The Red Light Glitch

by Tony Eetak

Genre: Adventure Season: Summer Tone: Suspenseful

Leo notices his father’s growing fear as a mysterious device appears on their router during a blistering summer heatwave.

The Burnt Toast Talk

The sun was already a hammer at eight in the morning. It beat against the kitchen window, turning the glass into a heater. I sat at the table, my cereal turning into a soggy mush of sugar and milk. My dad, David, was doing his usual thing. He had the newspaper spread out, but he wasn't really reading it. He was folding it. Over and over. He’d make a crease, smooth it with his thumb, then unfold it and start again. His hands were shaking just a little bit. Not like he was cold—it was ninety degrees—but like he was holding onto a vibrating phone that wouldn't stop buzzing. My mom was on her tablet, her thumb flicking fast across the screen. Her face was tight, the way it gets when she’s trying to solve a puzzle that’s missing three pieces.
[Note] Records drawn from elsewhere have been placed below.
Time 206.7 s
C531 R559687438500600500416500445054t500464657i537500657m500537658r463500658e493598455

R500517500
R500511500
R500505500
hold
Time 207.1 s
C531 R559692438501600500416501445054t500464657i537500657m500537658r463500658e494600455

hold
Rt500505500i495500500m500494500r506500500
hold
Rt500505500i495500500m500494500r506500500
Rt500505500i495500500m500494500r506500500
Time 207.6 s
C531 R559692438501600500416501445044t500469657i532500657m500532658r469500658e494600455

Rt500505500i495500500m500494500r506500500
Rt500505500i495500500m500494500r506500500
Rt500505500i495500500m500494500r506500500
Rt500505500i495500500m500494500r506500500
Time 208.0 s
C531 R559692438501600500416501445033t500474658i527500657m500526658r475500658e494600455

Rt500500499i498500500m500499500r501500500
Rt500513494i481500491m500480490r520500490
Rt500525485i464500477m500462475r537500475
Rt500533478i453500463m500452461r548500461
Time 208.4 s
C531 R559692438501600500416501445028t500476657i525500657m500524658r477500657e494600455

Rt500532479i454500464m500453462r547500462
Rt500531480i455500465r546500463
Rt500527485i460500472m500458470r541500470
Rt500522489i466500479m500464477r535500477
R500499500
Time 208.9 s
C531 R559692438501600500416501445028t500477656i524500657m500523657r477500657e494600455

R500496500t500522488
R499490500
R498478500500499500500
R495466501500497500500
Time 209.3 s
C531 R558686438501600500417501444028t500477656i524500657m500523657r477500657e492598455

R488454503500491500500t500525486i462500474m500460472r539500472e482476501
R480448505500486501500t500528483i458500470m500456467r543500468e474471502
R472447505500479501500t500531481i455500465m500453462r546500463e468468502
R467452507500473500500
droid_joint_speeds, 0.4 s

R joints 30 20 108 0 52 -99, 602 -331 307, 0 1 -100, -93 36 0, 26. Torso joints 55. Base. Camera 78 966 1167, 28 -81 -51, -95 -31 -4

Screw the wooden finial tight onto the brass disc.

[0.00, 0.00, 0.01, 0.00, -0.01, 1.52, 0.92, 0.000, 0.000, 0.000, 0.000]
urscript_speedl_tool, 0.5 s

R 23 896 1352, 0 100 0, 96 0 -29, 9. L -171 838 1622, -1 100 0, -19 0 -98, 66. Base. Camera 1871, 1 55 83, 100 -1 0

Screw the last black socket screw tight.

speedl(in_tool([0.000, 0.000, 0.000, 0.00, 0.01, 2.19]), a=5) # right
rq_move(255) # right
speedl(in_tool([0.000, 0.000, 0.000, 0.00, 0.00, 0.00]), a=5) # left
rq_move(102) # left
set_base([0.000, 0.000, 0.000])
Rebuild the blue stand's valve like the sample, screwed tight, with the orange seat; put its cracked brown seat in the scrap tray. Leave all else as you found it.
"The government wants more access," Dad said. He didn't look up. He just kept folding that paper. "Timely access. That’s what they call it. Like it’s a pizza delivery or something. Just a quick peek at everything you do online, for your own safety."

Mom didn't look up either. "They’re appealing the ruling on the Emergencies Act, David. They think they were right to do it. They’ll always think they were right."

I watched a fly buzz against the window screen. It was desperate to get out into the heat, which seemed crazy to me. Inside was air conditioning. Outside was a furnace. But the fly didn't care. It just wanted to be somewhere else. I felt a bit like that fly. The kitchen felt small. The whole house felt small. It was like the walls were leaning in, trying to hear what we were saying. I looked at my tablet lying next to my bowl. The little green light at the top—the one that says the camera is off—flickered. Just for a second. It turned red, then back to green. My stomach did a slow roll, like a gymnast who forgot how to land.

"Dad?" I said. My voice sounded thin in the quiet room.

"Yeah, Leo?" He finally stopped folding the paper. He looked at me, but his eyes were focusing on something behind me, like he was checking the shadows in the hallway.

"You always say you voted for stability," I said. I’d heard him say it a thousand times to the neighbors, to my uncles, to the guy who fixes the furnace. "But if they can just freeze people’s bank accounts because they’re protesting... what happens when they don't like what we say? Like, what if we complain about how much the rent is? Or how long it takes to see a doctor? Do they just turn off our money then too?"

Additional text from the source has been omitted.